6.4.4, 6.5.4, 6.6.4 (NFPA 99), NFPA 110, NFPA 111, 700.10 (NFPA 70)
Observations:
Name: ADDITION - Component: 02 - Tag: 0918

Based on document review and interview, it was determined the facility failed to maintain and inspect the emergency generator in one instance, affecting the entire facility.

Findings include:

1. Review of documentation on February 23, 2026, at 8:30 a.m., revealed the facility could not produce documentation for the required monthly electrolyte specific gravity or conductance tests.

Interview with the Facility Administrator and Maintenance Director on February 23, 2026, at 12:30 p.m., confirmed the lack of documentation at the time of the survey.

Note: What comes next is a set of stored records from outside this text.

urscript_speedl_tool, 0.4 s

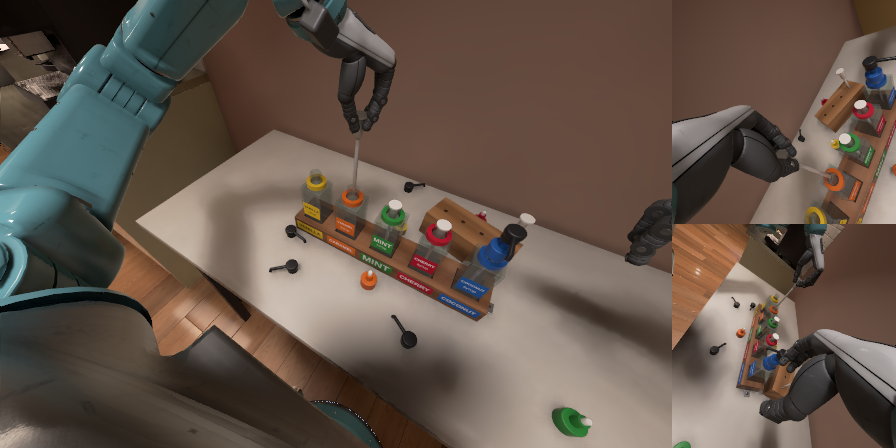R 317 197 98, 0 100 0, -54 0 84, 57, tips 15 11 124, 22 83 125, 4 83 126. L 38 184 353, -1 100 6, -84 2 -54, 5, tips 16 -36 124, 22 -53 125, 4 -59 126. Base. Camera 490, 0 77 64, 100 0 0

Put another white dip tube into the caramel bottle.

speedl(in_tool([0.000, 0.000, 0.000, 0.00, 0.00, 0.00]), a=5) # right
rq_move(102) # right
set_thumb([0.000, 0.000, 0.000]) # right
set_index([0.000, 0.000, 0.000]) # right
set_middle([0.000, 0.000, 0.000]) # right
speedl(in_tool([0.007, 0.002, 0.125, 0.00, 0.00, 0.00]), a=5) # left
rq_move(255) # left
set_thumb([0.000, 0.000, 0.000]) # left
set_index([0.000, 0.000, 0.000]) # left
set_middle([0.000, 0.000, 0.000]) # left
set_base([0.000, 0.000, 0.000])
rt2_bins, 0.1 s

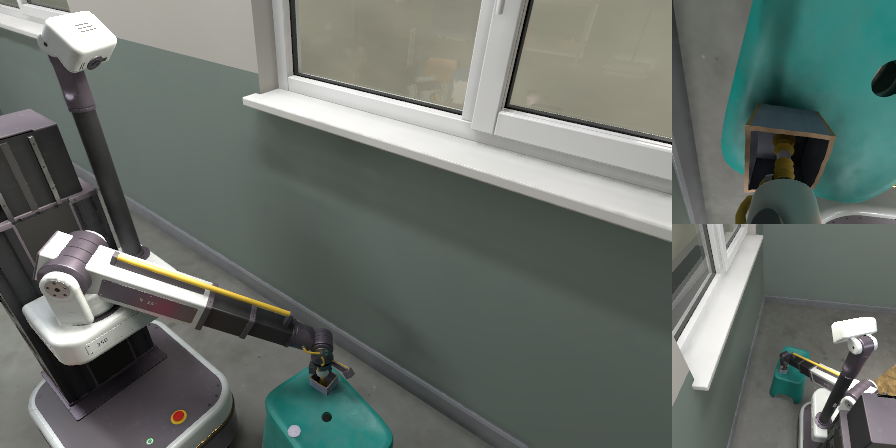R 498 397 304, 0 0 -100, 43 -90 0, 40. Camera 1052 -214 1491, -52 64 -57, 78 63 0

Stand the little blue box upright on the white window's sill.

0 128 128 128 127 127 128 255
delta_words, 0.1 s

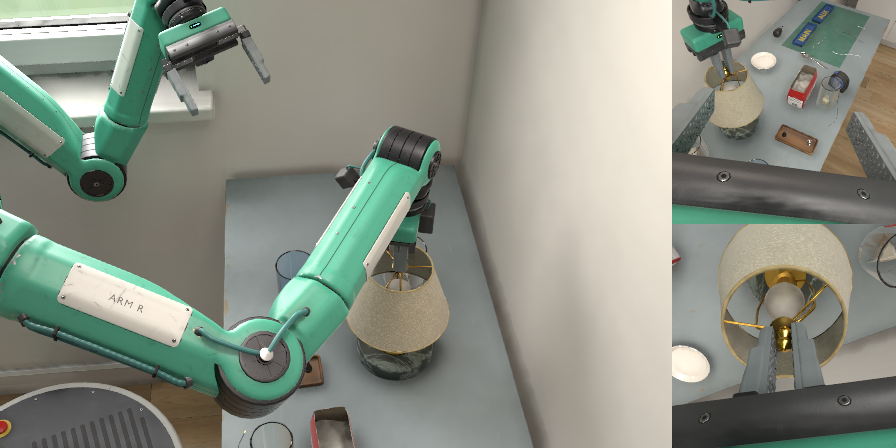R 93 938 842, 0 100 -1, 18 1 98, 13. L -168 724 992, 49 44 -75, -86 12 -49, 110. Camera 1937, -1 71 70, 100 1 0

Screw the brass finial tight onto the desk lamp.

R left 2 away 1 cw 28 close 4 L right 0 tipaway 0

 Plan of Correction - To be completed: 04/08/2026

The facility obtained the appropriate conductance testing equipment and completed a conductance test on March 3, 2026 for the generator battery. Results were documented and found to be within manufacturer-recommended ranges.
If any abnormal findings had been identified, corrective action would have included immediate battery servicing or replacement.

No other life safety equipment deficiencies were identified and there were no negative outcomes as a result of the missed conductance tests.

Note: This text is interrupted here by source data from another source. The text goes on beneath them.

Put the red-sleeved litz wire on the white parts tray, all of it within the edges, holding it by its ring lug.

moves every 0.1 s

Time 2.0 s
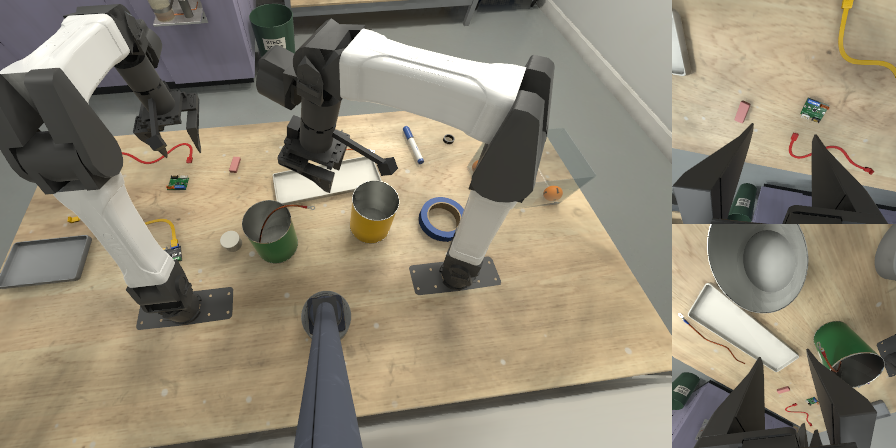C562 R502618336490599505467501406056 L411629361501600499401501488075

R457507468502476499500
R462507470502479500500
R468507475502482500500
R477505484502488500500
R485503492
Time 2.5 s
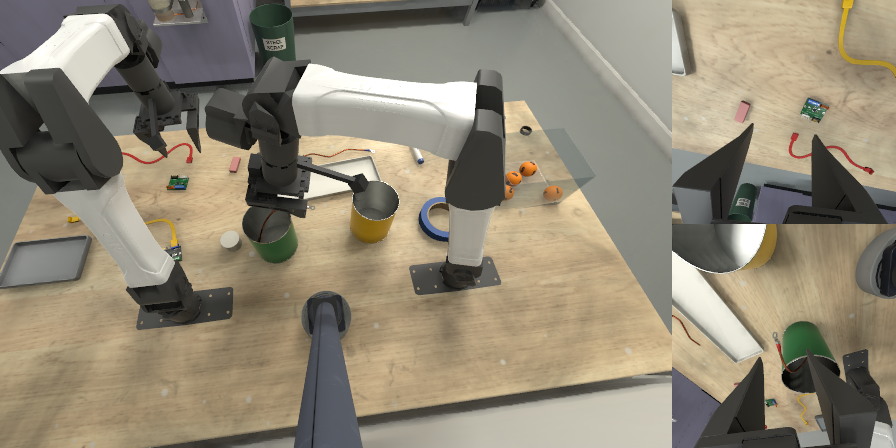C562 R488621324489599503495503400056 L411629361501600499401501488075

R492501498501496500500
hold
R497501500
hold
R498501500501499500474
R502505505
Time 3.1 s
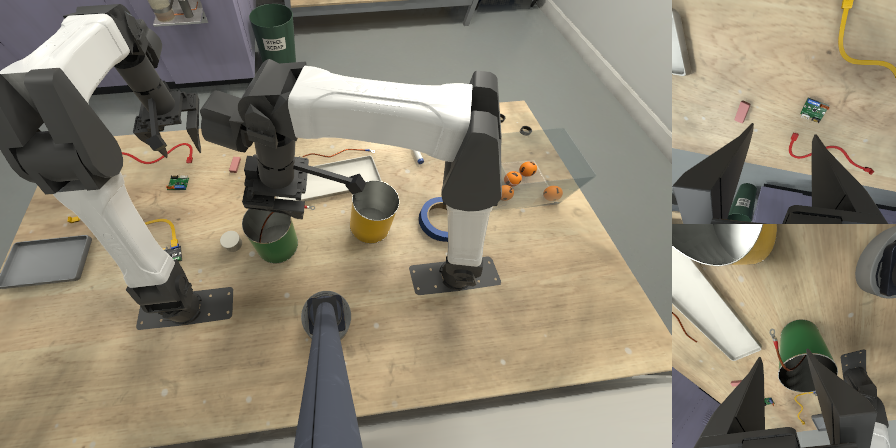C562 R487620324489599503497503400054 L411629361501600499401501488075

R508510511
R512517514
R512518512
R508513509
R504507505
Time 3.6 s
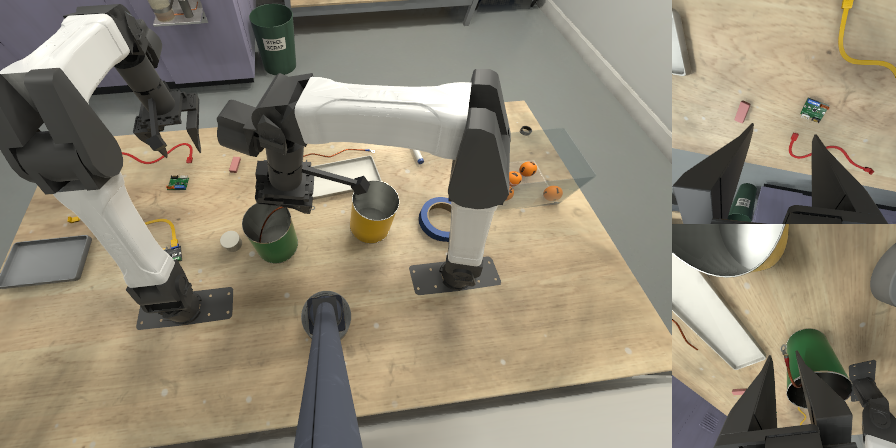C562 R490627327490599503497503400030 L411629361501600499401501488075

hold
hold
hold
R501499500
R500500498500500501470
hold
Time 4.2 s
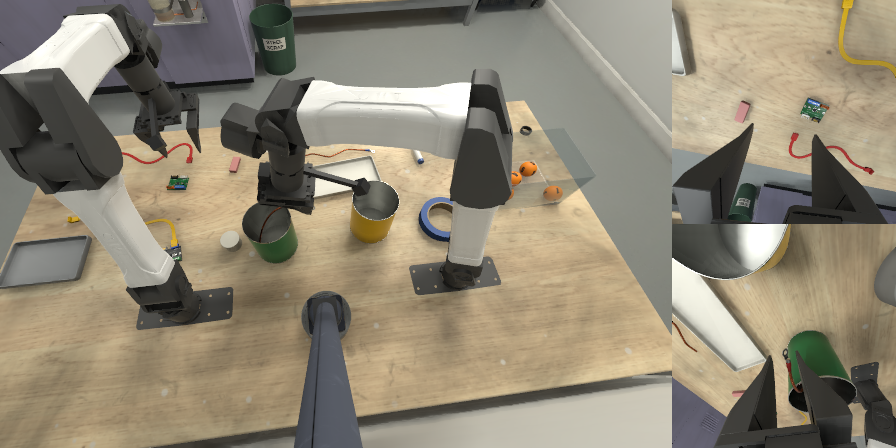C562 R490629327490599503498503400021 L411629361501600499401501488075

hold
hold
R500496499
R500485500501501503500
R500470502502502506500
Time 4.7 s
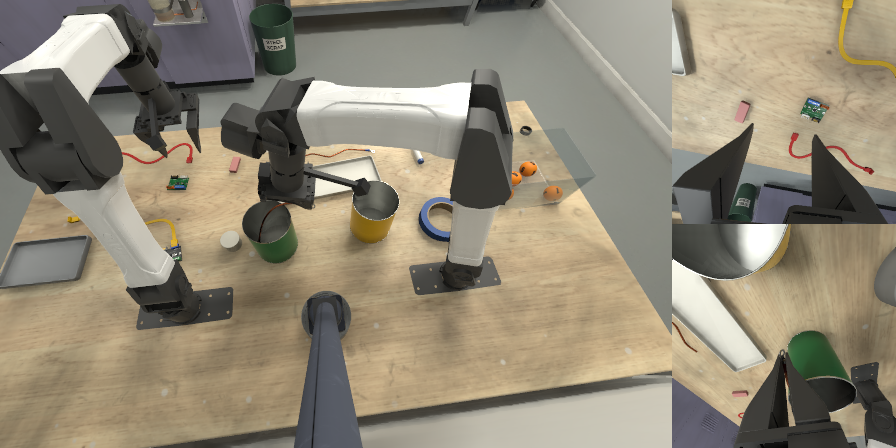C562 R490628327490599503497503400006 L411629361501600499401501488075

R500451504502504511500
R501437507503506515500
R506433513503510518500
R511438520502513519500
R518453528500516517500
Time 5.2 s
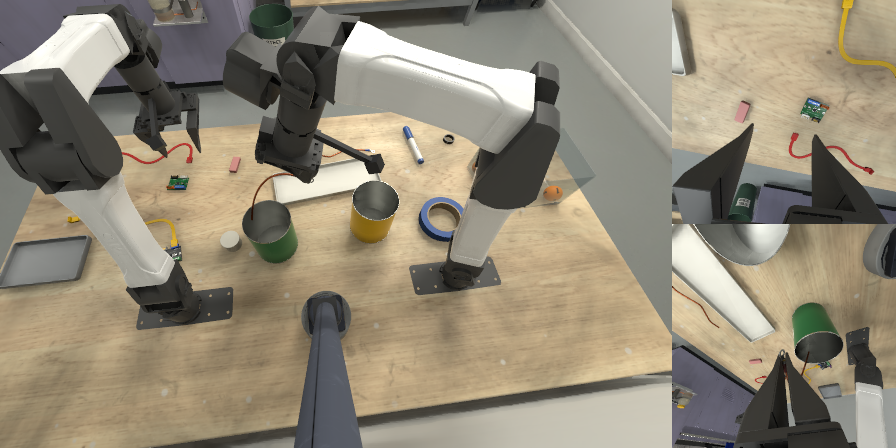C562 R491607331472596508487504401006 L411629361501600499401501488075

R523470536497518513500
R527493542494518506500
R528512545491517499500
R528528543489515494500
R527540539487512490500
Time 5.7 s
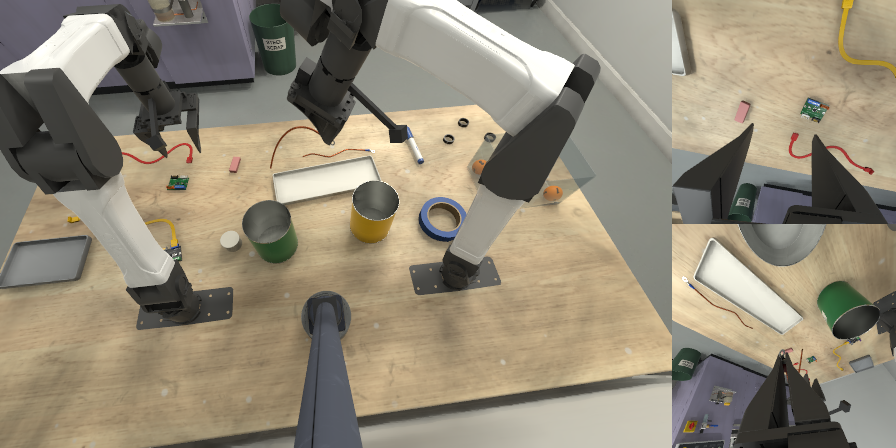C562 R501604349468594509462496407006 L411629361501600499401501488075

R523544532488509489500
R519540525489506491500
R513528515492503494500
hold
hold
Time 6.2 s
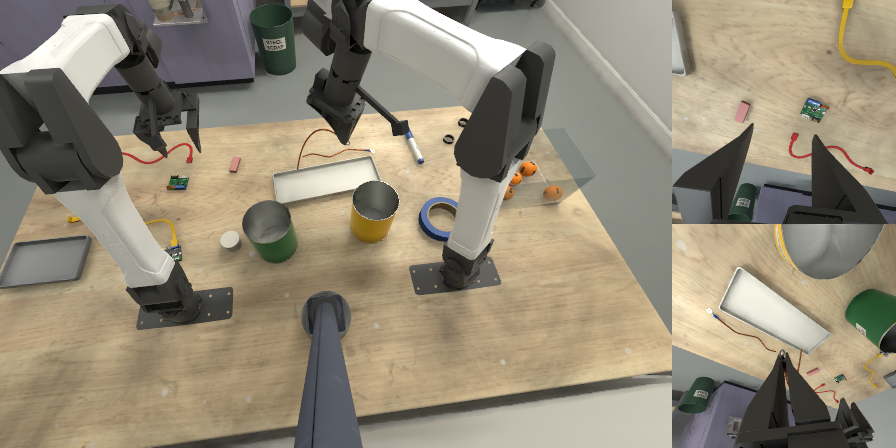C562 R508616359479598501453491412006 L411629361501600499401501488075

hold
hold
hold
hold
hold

The maintenance supervisor reviewed the requirements for conductance testing and will re-educate the appropriate maintenance team before the next scheduled conductance test.

The Preventive Maintenance (PM) schedule has been updated to specifically include monthly conductance testing of generator batteries and documentation of results in a dedicated log.

A revised Emergency Generator Monthly Maintenance Director and designees have been educated on NFPA 110 requirements for monthly battery testing and documentation.

The Maintenance Director/designee will review and sign off on generator testing logs monthly and address any identified issues at the time of discovery.

The maintenance supervisor/ designee will audit generator documentation and present audit findings at the facility's Quality Assurance and Performance Improvement (QAPI) Committee for oversight. Any identified variances will result in immediate corrective action and re-education.